The story as such seems to be not my thing - not my characters, not my genre - but I'm tempted to read it anyway just because the warning is so awesome.
(The footnote, possibly the most delicious detail, references the origin of the Plagiarism -- both alone and with someone else line. Which is really the most awesome thing ever. In this year, anyway, and if you're German or familiar with German politics in particular. Well, and I guess you'd need to be familiar with confessional formulae, too. Oh, gods, context. Why did I leave academia again?)
The bees, alas, were stupid. When you unite two hives, you're supposed to brush all the bees of the weaker hive in front of the box of the stronger hive so they have to find their way in on their own - that way, the queen (or any laying workers) are stopped and killed by the guard bees and there won't be any war or regicide going on inside the old hive. Anyway, the point is you can't just put the frames of the old hive into the other.

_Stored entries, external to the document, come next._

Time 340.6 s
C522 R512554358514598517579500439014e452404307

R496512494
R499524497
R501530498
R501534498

My boxes are placed on a wooden palette so they have even footing, and also so that, should there be a lot of snow (as there was in the past years) fresh air can still find its way into the hive from below. So there's a height difference between the ground and the entrance of the hive. For which reason I built a ramp from the lid of the now-empty box (the ground as such would've been too cold for the bees at this time of year). That's what they tell you to do in the bee-keeping courses, too. Foolproof, they say. Works every time. Bees are smart.
Yeah. Guess what the bees did?
Instead of marching into the hive, they balled up underneath the ramp. Where, of course, a goodly amount of them froze. Fortunately, only the outer layers - inside the ball they were still warm and alive.

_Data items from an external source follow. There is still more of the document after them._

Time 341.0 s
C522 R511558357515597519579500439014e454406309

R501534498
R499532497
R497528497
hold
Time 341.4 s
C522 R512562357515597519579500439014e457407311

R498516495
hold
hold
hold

So I took the ramp away and instead balanced a board right in front of the entrance, and then brushed the bees onto that board, and then most of them made it into the hive before it started sleeting. *facepalms*
(Yes, it's late in the year to unite hives, but as November was so mild, it wasn't clear then whether it would actually be necessary -- I had to wait for colder temperatures. Unfortunately, we didn't get dry cold but wet cold...)
While dealing with the bees, I had to leave Felix alone, inside, in his cot - of course. (That is, I couldn't take him along to the bees, of course - and I had to leave him alone because there was no daddy or mom-in-law or other babysitter available during daylight. It was only twenty minutes anway.). By the time I came back he was screaming in panic, and he was crying so hard that the tears were pooling in his ears. I have no idea how people can still propagate leaving babies (even younger than Felix is now, at that!) to cry as a measure of teaching them to be on their own and not pester their parents. In the olden days, when we didn't know all the things about heartrates and stress levels and the way the infant mind works -- but today? ARGH. (Jörg recently asked me why I was getting so worked up about what my aunt had said. This is why. Grandmothers are grandmothers, but she's of our - well, his - generation and could know better.)

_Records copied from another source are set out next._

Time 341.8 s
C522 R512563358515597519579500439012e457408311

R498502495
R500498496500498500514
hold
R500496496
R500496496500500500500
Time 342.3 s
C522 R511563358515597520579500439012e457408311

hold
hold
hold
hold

Anyway, I felt like a rotten mother for the rest of the day. Felix, on the other hand, calmed down as soon as I cradled him and gave him suck and kissed the salt streaks away, and was back to his cheerful, curious, cuddly self afterwards, so I assume I have been forgiven...
Tenant lady dropped by this morning to say that the mice were back in their ceiling. >_> Hopefully it's just because we finally put the heating ducts inside as opposed to up the outside walls and haven't yet blocked all the passageways into the house (as I said, until recently it was pretty mild outside - and Jörg is back to normal work, which in December is particularly stressful because of the delightful "Whoops there goes the year" brand of planning, so construction work is only possible on Sundays), so that problem will be solved easily. Otherwise, I foresee another Week From Hell (TM) like we had in summer when I was just out of the hospital...
And that's it from Lyra-land for today, or for the moment anyway.